FOODBORNE PATHOGEN CONTROL: LEARNING FROM HEALTHY MICROBIAL ECOLOGIES

The majority of studies that have characterized microbiomes in food production or processing facilities have studied their association with food quality (14) or sanitation (15). However, there is still a significant gap in understanding of microbial ecologies associated with the presence and persistence of foodborne pathogens in the food processing environment. Furthermore, we know little about factors that differentiate microbial ecologies of contaminated facilities from those that are considered pathogen-free or “healthy.” My lab is studying associations of built food processing environment microbiota and the occurrence of foodborne pathogens. Our goal is to leverage this knowledge to develop microbiome-based pathogen control strategies that may be implemented in the food industry. Our study models include produce processing facilities where Listeria monocytogenes represents a high level of food safety concern. L. monocytogenes can adapt to harsh conditions encountered in food processing environments and persist in such environments over long periods. L. monocytogenes is widespread in natural environments and is commonly introduced into produce processing facilities with raw produce. Reduction of L. monocytogenes levels and its elimination from food processing environments are therefore critical in preventing its transmission to food.

Despite considerable efforts, control of L. monocytogenes has proven to be a challenging task, particularly in food processing facilities with suboptimal sanitary design of food processing equipment and also in the surrounding built environment, which can create niches suitable for environmental biofilm growth (16). Pathogens enclosed in a microbiome biofilm matrix that acts as a biophysical barrier protective against cleaners and sanitizers are more likely to persist in the environment (16). In cases of biofilm-supported pathogen persistence, chemical interventions frequently fail. Hence, enhancement of chemical cleaning and sanitation with biological pathogen control interventions using beneficial microorganisms (i.e., biocontrol strains) that improve the microbiological safety of the food processing environment may be a more effective alternative. Ideally, the biocontrol strains would be isolated from a similar food processing environment to be able to adapt and persist after introduction in new food processing environments. Biocontrol interventions have been successfully tested in meat processing facilities (14) but are yet to be evaluated in fresh produce processing environments, which would also need to take potential effects on produce quality into consideration. The advantages of biocontrol microorganisms include their ability to access difficult-to-clean niches in the food processing facility and to naturally compete with pathogens for available nutrients or inhibit their growth through the production of secondary metabolites.

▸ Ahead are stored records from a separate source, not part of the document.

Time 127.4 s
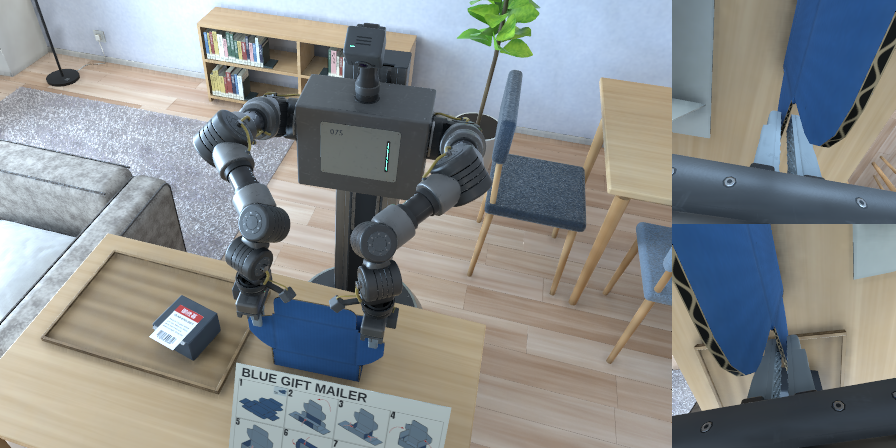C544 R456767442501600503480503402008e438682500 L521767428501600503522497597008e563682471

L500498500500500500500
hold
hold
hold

The industry is becoming interested in advanced sanitation approaches based on understanding of microbial ecologies in the built food processing environments. Establishment of the Alliance for Advanced Sanitation, which connects industry with academia, is an important step toward formation of collaborations between academia and industry to tackle some of these issues. While there are many potential benefits to using biocontrol strains in food processing environments (especially those that are difficult to clean), they should complement rather than replace chemical and physical cleaning and sanitation practices to ensure that hygienic conditions are maintained in the food processing environment.